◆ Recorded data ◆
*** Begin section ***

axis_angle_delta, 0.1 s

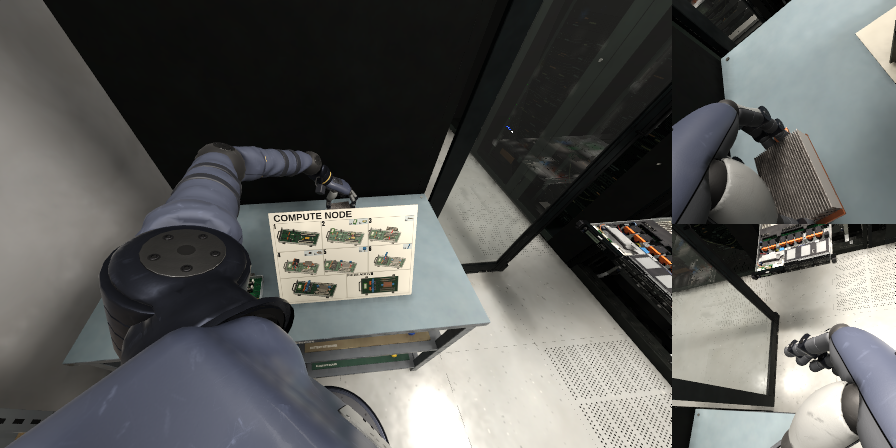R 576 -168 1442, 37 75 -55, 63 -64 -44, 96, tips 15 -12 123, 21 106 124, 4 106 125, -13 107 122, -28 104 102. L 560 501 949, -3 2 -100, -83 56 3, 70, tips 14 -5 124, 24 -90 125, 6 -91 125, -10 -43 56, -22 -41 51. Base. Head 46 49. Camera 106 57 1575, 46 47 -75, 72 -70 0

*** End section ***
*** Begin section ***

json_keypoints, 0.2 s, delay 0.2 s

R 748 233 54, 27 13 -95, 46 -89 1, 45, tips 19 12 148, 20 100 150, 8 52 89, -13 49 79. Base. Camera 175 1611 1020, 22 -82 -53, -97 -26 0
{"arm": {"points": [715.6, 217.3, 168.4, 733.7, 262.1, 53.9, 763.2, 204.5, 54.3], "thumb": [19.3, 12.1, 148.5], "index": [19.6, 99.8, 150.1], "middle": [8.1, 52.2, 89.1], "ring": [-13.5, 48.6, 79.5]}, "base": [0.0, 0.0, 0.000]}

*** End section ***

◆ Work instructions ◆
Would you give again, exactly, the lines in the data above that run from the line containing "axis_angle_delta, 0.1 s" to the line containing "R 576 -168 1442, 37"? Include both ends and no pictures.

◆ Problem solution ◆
axis_angle_delta, 0.1 s

R 576 -168 1442, 37 75 -55, 63 -64 -44, 96, tips 15 -12 123, 21 106 124, 4 106 125, -13 107 122, -28 104 102. L 560 501 949, -3 2 -100, -83 56 3, 70, tips 14 -5 124, 24 -90 125, 6 -91 125, -10 -43 56, -22 -41 51. Base. Head 46 49. Camera 106 57 1575, 46 47 -75, 72 -70 0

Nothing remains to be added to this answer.